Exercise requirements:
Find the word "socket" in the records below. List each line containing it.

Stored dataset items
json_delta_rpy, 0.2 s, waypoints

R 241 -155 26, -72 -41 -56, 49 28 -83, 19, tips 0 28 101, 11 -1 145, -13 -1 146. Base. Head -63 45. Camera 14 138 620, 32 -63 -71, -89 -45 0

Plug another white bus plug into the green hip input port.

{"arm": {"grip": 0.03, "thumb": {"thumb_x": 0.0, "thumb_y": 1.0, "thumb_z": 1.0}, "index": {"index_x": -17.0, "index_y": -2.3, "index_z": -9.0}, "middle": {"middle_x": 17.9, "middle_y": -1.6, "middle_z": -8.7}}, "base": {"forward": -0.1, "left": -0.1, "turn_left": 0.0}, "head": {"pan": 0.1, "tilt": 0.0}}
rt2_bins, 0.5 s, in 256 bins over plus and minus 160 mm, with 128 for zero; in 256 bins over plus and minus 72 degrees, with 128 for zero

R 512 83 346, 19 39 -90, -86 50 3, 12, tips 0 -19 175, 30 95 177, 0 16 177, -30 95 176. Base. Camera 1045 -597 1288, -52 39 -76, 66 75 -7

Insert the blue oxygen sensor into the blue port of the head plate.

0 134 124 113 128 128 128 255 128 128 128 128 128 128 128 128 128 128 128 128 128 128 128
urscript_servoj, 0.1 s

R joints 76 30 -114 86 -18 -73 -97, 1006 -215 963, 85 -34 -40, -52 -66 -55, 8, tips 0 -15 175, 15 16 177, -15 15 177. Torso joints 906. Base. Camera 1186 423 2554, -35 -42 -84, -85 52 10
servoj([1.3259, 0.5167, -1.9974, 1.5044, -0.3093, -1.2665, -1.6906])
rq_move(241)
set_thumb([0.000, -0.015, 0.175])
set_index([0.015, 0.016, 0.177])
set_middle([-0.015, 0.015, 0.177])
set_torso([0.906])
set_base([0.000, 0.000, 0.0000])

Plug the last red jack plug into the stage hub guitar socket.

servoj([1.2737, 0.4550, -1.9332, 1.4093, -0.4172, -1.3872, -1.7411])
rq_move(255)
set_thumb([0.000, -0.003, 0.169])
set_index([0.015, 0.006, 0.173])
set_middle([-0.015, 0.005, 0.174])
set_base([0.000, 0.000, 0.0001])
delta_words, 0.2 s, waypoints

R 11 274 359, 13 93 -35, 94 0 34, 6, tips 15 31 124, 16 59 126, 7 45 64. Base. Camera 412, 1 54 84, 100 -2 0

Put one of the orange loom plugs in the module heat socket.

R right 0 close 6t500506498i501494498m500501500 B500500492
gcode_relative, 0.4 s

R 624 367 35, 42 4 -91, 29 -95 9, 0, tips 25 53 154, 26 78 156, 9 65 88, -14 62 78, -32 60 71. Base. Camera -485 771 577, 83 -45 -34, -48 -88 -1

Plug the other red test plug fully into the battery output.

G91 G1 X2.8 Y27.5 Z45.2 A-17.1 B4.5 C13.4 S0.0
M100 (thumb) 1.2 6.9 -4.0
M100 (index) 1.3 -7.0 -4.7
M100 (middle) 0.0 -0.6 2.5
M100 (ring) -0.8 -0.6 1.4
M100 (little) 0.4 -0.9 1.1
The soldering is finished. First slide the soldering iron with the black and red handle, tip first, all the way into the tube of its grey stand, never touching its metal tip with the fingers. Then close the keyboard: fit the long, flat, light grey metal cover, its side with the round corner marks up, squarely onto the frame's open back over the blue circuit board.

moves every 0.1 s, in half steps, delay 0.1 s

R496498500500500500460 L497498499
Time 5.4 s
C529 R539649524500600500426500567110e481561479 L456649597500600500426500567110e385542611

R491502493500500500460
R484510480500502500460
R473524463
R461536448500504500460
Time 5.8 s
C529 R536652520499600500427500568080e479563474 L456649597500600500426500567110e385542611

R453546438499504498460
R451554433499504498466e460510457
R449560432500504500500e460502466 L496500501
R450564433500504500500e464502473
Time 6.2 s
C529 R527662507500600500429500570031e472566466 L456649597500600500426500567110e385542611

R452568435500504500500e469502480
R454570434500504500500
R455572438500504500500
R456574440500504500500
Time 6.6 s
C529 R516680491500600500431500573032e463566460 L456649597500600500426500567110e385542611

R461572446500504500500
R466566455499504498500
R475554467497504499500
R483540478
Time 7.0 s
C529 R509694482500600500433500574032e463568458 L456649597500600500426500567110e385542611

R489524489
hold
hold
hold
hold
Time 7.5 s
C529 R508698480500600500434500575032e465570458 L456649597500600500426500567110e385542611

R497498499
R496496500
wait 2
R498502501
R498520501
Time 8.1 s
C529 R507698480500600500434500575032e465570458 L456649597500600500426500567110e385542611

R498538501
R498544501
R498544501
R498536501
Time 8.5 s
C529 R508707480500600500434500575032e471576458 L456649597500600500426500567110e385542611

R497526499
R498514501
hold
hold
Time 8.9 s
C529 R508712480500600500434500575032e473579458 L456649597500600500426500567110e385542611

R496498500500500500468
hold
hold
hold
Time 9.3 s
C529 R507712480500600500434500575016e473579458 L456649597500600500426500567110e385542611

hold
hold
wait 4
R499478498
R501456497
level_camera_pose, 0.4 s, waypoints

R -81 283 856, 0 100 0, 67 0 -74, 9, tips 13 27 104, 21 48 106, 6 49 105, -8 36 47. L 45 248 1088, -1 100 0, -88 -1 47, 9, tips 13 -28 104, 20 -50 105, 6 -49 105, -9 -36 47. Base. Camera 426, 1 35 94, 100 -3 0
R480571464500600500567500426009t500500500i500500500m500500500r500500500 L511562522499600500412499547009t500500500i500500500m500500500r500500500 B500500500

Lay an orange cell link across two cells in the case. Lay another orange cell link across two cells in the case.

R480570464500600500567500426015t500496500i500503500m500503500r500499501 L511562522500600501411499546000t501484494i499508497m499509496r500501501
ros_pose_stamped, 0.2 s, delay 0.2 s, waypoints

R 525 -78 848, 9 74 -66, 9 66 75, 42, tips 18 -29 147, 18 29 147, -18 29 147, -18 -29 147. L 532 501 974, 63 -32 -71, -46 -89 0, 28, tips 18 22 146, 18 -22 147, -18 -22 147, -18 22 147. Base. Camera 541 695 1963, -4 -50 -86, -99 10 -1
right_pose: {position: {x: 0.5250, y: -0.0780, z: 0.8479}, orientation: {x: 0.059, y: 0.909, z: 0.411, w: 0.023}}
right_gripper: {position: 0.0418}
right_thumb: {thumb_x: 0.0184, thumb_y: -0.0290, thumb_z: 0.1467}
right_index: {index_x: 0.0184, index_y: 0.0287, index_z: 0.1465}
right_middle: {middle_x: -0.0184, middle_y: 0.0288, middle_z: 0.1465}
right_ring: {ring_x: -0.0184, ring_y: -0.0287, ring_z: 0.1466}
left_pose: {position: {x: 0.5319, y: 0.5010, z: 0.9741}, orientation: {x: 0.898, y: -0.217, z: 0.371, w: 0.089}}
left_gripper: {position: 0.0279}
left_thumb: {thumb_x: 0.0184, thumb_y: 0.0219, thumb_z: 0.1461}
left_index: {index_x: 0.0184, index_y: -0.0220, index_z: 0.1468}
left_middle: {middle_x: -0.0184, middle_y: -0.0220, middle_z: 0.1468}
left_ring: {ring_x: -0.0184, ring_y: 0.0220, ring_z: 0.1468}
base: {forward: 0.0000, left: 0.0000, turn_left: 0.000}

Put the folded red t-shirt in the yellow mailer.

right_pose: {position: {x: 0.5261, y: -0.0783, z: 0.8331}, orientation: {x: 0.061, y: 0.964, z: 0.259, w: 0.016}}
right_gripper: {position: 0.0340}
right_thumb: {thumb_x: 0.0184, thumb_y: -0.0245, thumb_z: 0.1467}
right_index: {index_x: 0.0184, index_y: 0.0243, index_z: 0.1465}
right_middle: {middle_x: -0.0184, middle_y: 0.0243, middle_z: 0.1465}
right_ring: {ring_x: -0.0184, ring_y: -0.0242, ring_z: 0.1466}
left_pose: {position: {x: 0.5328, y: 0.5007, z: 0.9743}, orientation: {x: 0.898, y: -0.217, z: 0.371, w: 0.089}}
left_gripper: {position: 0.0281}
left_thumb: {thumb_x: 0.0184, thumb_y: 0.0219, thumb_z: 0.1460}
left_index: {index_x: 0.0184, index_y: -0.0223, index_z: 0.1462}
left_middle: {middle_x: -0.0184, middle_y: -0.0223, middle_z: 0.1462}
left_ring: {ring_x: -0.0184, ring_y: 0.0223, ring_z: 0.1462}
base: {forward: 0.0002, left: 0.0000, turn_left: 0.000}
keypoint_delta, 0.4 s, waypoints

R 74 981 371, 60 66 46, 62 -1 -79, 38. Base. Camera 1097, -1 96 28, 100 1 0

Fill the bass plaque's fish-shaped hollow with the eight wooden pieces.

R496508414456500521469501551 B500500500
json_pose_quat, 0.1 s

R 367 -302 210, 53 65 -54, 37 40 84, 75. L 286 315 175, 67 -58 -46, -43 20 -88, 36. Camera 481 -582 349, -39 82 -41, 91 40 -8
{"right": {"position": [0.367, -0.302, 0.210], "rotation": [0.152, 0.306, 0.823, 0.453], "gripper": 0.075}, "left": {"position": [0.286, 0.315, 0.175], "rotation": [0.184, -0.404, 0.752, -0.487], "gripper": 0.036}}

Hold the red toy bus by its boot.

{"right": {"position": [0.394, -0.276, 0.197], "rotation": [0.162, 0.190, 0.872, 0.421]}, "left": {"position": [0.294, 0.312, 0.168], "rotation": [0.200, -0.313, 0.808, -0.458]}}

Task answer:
Plug the last red jack plug into the stage hub guitar socket.
Put one of the orange loom plugs in the module heat socket.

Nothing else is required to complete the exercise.